More recently, Steve has reported in depth about changes in support for rough sleepers in York, specifically about the city council's decision to end its £95,000-a-year contract with the Salvation Army to deliver rough sleeping services in the city.
Steve went out with the Salvation Army's Charlie Malarkey on his regular 5am round to check on the city's rough sleepers. "I went out with him a couple of times and the rapport he had with the people who had been sleeping on the street was just amazing. To my real shock, last summer the council decided to end the contract. I still think that is an awful decision."
Steve adds: "As a journalist you want to make a difference but also make people aware of what is happening."
Steve, a graduate in Zoology from Manchester University, has a life-long love of science and nature, and has exercised this passion in many stories for The Press.
One memorable occasion was when he met David Attenborough at Askham Bog in York. The veteran naturalist spoke out against a development threat to the bog, which dates back 15,000 years.
"Askham Bog is an amazingly biodiverse site with a unique history and there was a plan for a new housing development on nearby Moor Lane," explains Steve. "There was a fear that the development would drain land and dry out Askham Bog. David Attenborough came up here to speak out against it. He said allowing development to go ahead there would be a desecration on a par with building next to York Minster."
Steve has reported on many innovations by scientists at the University of York too - including the York team working on nuclear fusion, a researcher developing facial modelling systems designed to help surgeons rebuild children’s faces after injury, and a team studying pollution in the River Ouse. What impressed him perhaps most of all was the work of the Centre for Novel Agricultural Products (CNAP), where researchers have been developing astonishing techniques to harness the power of plants for everything from making new medicines to sucking pollution out of the ground.
Steve has also been making a difference outside of journalism: he was a governor at York Hospital when it first became a foundation trust, and also a board member of York Civic Trust where he helped produce four education packs on York history for primary school children. He also co-wrote (with Ron Cooke, Darrell Buttery and Chris Shepherd) a book, Streets of York, which raised £70,000 for local charities.
On retiring Steve hopes to travel more, do some voluntary work, and "get my garden under control".
Looking back at his long career, he has witnessed many changes in the newspaper industry; today, we have fewer staff and tell stories in new ways, not least through social media.
But he hopes - and believes - journalists and The Press will continue for many years.
"Journalism will survive in some form. It is going through a process of change but it will find a way to keep going because it matters so much to local communities.
"It's really important you have professional journalism and not just social media.
"There is no code of practice or conduct for social media.
"We need reliable sources of news provided under a code of conduct and to a set of standards."
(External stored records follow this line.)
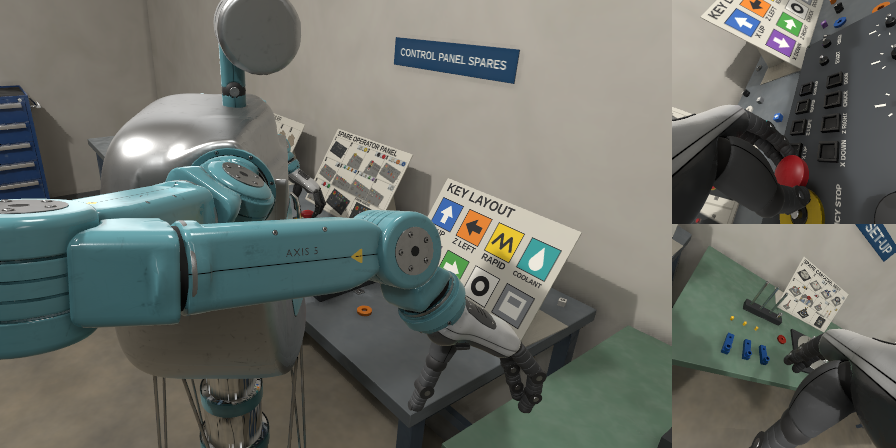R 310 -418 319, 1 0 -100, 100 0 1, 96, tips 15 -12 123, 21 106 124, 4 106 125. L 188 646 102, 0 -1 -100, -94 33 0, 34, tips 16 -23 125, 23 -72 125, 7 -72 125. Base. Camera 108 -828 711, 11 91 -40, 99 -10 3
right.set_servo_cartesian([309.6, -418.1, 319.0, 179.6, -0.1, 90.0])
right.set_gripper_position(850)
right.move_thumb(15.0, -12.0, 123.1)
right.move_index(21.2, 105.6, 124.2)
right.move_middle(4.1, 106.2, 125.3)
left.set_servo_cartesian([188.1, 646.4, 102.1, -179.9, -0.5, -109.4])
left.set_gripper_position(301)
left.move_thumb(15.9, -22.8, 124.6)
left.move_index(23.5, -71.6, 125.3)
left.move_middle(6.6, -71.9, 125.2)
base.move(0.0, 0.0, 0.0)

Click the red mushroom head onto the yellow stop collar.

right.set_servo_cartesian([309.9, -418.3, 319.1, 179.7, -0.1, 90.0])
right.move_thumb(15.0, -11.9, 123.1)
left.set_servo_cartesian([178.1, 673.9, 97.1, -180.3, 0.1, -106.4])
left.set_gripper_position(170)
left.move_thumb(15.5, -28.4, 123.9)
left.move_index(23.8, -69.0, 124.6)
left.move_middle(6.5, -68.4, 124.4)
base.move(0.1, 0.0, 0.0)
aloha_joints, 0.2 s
Ultimately, being a local journalist has been a privilege, he adds.
"And being a features writer was the best role for me. News is all about the sensational, the unusual, the extremes, but it doesn't really paint a picture of what everyday life in a community is like.
"I liked looking at more of the ordinary things going on, from villagers keeping their local Sunday church service going to communities rallying around to try to keep their pub open. Being a feature writer gave me the chance to do that. It’s been wonderful."